How do organizations prepare for fundamental surprise? Threat-based analyses are insufficient, precisely because fundamental surprise results from an event that was not imagined. Comprehensive hazard enumeration is impossible, and complexity prevents discovery of all potential system behavior. Fortunately, this challenge provides an opportunity. For example: The water supply can fail for many reasons — burst pipes, contamination, cyber attack, or something unanticipated. So how will organizations adapt, regardless of the underlying cause of failure? Approaching resilience and mission assurance this way is liberating — it expands analyses beyond probabilities to possibilities. Chaos engineering was specifically designed to investigate system behavior under such possibilities.

What is Chaos Engineering?

Chaos engineering was developed at Netflix to improve the reliability of its cloud services and enable its mission to continue when software services failed. Distributed computing is inherently complex. Systems rely on the interaction between many services on many servers in many geographic locations. Each constituent piece of software code is tested in its development, but engineers cannot anticipate how software will interact once deployed. Despite its best efforts in software design, Netflix’s mission was at risk from local failures, such as power loss at a single server.

In its earliest form, an automated tool — Chaos Monkey — disabled a random Netflix service within their distributed architecture. Disruptions were introduced to systems “in production,” meaning while actively used by a small subset of customers. This allowed engineers to observe real-world system behavior and discover unknown interdependencies and failure mechanisms. In other words, they exposed themselves to fundamental surprise. Armed with new knowledge, engineers update their mental map of interdependencies and update their code to mitigate system-wide impacts. Netflix has since refined its approach, and chaos engineering has been adopted throughout the online systems industry.

Chaos engineering embraces complexity and explores it proactively. Casey Rosenthal, John Allspaw, and Nora Jones, early pioneers of the concept, describe chaos engineering as “the facilitation of experiments to uncover systemic weakness.” As experiments, each event tests a specific hypothesis on disrupted system behavior, and the hypothesis is evaluated through a defined performance metric (Netflix uses stream starts per second). Each experiment examines disrupted system behavior and software engineers’ mental models and allows learning about the system capabilities.

The concept of chaos engineering — stress testing through experimentation to allow understanding and resilience improvements — can be extended to other complex systems. Such efforts are still relatively new and limited, with cyber security being the most significant. Moreover, extending chaos engineering to new domains presents clear challenges. Unlike distributed computing, infrastructure cannot take advantage of A/B testing — experimenting on a subset of users — or system rollback —quickly undoing a change. And many missions cannot be described with aggregated metrics, unlike how “stream starts per second” summarizes millions of Netflix users. Finally, distributed computing often focuses on maintaining day-to-day performance, whereas national defense missions are generally focused on readiness for the surge of activity if conflict arises. These challenges are not insurmountable, but they prevent wholesale adoption of commercial chaos engineering practices. Instead, the Department of Defense should develop new structures, competencies, and methods of evaluation to establish chaos engineering for national defense.
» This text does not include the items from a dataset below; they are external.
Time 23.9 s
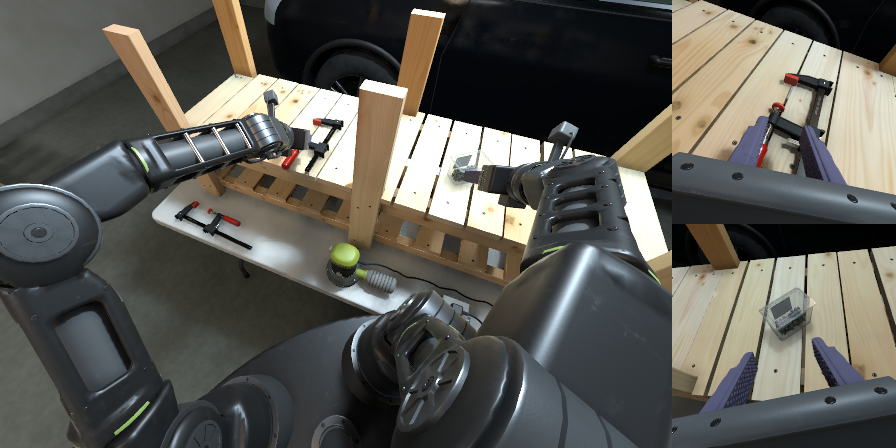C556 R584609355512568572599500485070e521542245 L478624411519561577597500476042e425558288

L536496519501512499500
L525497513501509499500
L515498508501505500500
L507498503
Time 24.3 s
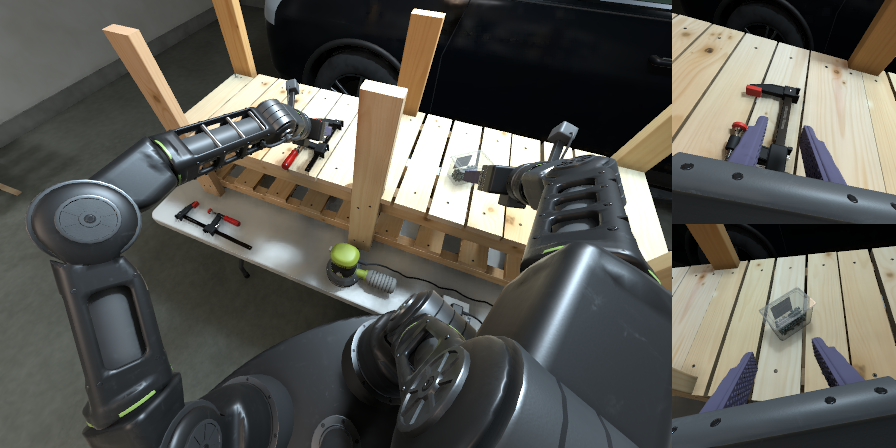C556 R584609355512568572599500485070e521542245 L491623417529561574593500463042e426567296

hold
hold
Chaos Engineering for National Defense

Like software, there is an inherent complexity to infrastructure and, like software, chaos engineering seeks to discover knowledge of how the system works under unexpected stresses. To be clear: The purpose of chaos engineering is, in the words of Rosenthal and Jones, “to uncover the chaos inherent in complex systems, not to cause it.” As in the software world, chaos engineering for national defense needs to be organized around deliberate, structured experimentation. Rephrased and reframed for infrastructure, the four experimental steps are: scope the experiment, generate a hypothesis, execute the experiment, and translate the results.
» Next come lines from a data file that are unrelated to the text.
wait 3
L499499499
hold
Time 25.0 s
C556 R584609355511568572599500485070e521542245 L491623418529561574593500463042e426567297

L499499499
The first step, scope the experiment, determines the systems of interest, identifies the stakeholders, and defines the perturbations that will take place. Of particular interest are the connections (and gaps) between systems and organizations. Systems outside one’s span of control are likely to be opaque, and mistaken expectations can trigger cascading impacts — for example, assuming connection to backup power. Disruptions should extend to recovery activities and include the consideration of possible failure mechanisms. The process of scoping experiments, in itself, has value: What are stakeholders’ concerns and are they well understood? Experiments should also vary in size and level of effort. For example, a small-scale experiment could focus on a communication node, its backup generator, and the response process.

In contrast to traditional mission assurance processes, experiments extend beyond past performance and threat intelligence. Experiments should also incorporate randomness — as with Chaos Monkey — and corner case extremes where expected operational limits are met. This provides a broad mandate, resolved only through continuous experimentation across a variety of scopes and scenarios.
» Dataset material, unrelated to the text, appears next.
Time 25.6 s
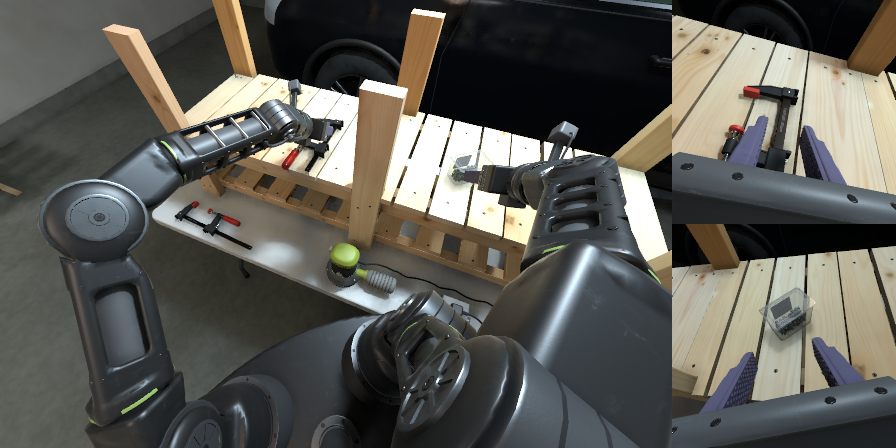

The second step, generate a hypothesis, distinguishes chaos engineering from traditional mission assurance approaches. Those most familiar with the system must attempt to predict the system’s behavior. Hypotheses should specify the operating environment, mission requirements, performance measures, and criteria for confirmation or rejection. Omitting technical criteria here for brevity, a hypothesis might be stated as: Given steady-state communications load in the middle of the night, when power is lost and the backup generator fails to start, any throughput degradation will be identified and resolved before network traffic is throttled.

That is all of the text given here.